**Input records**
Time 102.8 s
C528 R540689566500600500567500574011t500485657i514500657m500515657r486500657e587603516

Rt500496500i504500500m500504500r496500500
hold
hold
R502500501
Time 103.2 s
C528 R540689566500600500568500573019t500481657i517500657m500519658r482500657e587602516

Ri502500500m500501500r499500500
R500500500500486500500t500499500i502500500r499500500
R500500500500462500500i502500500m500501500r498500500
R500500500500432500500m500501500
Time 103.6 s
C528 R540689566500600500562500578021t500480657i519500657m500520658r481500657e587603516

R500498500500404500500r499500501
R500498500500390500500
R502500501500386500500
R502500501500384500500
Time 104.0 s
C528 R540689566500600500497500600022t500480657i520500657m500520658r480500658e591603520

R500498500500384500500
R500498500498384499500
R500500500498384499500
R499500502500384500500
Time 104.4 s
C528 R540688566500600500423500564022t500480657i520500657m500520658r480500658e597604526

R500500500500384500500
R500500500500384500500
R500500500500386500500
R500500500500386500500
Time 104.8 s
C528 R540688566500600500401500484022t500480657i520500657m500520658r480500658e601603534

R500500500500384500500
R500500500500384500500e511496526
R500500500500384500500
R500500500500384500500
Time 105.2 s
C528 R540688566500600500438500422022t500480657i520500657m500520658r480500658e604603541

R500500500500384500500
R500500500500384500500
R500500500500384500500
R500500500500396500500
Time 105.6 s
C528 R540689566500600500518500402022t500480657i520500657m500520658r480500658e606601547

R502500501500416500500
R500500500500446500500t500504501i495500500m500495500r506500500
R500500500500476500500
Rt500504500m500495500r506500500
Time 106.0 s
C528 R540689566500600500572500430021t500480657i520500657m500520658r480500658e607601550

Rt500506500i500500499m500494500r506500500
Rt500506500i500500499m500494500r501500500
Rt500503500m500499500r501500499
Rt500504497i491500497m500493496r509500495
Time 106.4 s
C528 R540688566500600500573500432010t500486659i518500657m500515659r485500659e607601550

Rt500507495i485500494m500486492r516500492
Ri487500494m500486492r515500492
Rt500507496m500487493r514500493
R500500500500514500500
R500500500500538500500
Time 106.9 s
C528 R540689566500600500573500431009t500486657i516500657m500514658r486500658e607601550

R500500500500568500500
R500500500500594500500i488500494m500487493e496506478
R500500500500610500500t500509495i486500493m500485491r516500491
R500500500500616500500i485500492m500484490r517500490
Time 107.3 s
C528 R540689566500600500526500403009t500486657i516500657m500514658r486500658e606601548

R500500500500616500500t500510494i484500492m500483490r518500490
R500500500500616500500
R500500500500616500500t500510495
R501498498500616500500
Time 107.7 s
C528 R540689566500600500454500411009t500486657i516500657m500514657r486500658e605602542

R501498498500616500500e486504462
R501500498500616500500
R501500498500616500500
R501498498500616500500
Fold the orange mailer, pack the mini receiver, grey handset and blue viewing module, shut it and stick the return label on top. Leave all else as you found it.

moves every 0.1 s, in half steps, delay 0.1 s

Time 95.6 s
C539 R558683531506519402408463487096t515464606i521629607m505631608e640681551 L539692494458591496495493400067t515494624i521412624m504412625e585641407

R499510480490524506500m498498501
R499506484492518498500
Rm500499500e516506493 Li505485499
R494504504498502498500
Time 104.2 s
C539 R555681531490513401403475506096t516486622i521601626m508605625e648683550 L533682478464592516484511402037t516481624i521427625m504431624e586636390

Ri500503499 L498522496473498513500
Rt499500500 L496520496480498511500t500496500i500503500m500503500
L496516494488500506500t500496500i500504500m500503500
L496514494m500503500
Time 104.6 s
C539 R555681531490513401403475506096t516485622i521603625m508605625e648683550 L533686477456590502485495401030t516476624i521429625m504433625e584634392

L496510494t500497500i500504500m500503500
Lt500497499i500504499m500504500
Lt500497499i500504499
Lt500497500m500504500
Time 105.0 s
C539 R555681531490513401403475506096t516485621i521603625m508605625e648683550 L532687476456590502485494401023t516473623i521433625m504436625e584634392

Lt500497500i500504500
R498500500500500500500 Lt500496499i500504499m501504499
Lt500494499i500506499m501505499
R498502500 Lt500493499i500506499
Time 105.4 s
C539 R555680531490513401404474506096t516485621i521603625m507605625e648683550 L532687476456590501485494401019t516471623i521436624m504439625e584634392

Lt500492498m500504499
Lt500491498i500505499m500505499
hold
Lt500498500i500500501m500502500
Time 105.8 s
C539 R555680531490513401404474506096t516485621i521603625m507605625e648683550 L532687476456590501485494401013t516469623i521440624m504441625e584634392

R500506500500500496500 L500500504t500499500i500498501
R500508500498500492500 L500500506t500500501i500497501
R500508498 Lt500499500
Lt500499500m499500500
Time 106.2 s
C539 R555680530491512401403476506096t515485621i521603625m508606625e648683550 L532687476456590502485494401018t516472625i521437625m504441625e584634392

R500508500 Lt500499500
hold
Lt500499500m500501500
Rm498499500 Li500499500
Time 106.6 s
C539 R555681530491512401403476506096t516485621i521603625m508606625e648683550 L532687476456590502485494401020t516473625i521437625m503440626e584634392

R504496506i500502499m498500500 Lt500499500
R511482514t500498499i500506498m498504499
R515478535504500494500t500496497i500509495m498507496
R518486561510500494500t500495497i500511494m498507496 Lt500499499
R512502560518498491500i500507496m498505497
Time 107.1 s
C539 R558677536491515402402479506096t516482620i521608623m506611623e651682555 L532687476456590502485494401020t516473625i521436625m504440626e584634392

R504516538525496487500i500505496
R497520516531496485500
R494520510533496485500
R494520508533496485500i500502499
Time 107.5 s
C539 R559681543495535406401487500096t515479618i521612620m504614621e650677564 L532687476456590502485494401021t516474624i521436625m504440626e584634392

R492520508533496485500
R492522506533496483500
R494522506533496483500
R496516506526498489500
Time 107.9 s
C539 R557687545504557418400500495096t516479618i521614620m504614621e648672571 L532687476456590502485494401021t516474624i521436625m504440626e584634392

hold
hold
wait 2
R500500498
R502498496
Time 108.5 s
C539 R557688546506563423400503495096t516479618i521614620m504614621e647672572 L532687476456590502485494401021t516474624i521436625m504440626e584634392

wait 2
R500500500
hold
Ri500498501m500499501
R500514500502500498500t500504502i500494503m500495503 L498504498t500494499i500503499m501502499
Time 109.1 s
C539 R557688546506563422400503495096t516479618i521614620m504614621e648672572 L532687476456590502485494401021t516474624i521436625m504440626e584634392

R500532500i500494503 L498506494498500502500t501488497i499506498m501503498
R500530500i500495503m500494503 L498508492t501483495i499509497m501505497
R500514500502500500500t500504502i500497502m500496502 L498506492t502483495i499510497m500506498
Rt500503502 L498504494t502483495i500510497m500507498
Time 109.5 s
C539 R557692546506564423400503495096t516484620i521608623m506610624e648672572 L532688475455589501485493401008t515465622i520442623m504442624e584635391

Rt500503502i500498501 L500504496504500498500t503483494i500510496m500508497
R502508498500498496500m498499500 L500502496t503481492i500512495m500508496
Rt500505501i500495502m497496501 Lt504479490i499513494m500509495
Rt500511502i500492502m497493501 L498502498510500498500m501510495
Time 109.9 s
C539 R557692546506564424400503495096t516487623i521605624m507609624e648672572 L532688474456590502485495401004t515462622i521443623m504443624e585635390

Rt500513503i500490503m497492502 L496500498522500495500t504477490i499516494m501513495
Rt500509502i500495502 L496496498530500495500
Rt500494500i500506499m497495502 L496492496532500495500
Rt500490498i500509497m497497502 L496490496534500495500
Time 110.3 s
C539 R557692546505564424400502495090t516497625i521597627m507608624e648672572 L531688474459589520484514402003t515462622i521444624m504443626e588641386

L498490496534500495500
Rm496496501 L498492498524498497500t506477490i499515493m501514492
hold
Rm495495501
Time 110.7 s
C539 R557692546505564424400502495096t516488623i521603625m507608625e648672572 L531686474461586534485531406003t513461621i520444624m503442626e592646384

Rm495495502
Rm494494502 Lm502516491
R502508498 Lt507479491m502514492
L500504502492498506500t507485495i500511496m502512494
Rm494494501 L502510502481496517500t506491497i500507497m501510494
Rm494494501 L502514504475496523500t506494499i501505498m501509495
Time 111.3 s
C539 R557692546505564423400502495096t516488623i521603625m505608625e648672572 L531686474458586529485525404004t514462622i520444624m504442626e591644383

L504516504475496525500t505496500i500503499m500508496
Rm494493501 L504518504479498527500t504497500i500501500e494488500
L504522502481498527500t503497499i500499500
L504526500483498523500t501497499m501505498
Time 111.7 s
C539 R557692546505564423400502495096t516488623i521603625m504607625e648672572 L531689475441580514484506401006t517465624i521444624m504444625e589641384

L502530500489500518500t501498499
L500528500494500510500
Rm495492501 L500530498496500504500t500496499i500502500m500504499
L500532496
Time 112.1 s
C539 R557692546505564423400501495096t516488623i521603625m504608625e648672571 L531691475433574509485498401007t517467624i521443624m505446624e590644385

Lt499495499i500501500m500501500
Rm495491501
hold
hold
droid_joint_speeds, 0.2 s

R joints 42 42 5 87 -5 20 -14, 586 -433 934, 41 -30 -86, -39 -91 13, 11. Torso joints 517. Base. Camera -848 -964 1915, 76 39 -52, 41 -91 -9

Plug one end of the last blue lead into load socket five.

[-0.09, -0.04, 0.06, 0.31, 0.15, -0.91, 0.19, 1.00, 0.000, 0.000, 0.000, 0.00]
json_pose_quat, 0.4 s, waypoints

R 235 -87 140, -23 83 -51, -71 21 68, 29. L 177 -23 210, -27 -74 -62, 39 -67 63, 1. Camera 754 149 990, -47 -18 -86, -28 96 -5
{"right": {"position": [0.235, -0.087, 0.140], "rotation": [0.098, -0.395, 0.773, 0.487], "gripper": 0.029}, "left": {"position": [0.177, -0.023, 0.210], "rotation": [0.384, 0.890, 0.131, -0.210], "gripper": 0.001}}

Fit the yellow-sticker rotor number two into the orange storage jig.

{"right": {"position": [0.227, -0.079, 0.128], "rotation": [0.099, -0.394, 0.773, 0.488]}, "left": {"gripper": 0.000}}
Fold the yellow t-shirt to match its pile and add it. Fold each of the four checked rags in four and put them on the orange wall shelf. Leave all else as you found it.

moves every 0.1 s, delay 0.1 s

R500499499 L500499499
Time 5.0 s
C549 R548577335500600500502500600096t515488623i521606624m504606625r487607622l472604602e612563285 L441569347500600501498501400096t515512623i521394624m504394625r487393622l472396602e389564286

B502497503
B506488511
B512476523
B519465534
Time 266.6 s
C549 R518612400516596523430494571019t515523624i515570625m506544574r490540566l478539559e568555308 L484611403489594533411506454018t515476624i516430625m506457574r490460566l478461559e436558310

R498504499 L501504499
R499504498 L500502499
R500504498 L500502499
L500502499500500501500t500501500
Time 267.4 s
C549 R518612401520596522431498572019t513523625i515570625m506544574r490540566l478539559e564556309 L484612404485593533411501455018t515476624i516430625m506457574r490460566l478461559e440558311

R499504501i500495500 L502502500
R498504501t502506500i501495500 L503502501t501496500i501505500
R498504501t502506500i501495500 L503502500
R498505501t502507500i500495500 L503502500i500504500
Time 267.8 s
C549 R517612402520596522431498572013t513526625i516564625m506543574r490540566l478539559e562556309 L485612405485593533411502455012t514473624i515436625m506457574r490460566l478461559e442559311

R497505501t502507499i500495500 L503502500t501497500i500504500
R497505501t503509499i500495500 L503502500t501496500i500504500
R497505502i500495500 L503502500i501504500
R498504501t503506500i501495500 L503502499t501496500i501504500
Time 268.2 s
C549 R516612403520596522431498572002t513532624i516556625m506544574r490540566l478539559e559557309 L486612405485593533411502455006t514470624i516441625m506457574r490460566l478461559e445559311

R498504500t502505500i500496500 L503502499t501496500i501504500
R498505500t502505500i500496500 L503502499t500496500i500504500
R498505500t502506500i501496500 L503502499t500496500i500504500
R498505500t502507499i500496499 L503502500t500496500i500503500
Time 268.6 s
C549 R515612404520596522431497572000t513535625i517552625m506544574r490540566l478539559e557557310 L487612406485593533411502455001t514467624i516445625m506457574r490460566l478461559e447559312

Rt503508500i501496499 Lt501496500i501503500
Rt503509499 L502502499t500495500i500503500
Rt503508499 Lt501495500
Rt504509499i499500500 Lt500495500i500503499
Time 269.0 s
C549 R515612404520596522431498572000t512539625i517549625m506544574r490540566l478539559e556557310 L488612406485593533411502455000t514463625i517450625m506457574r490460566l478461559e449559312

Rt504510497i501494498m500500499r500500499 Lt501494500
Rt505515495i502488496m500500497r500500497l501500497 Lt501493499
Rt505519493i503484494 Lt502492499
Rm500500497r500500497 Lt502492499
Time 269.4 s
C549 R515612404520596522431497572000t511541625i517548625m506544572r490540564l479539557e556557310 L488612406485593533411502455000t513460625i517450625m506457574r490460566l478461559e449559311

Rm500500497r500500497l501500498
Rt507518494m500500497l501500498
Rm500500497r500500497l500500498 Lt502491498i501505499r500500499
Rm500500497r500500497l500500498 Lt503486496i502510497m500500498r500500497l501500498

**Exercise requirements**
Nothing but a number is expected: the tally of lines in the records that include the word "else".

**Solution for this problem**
2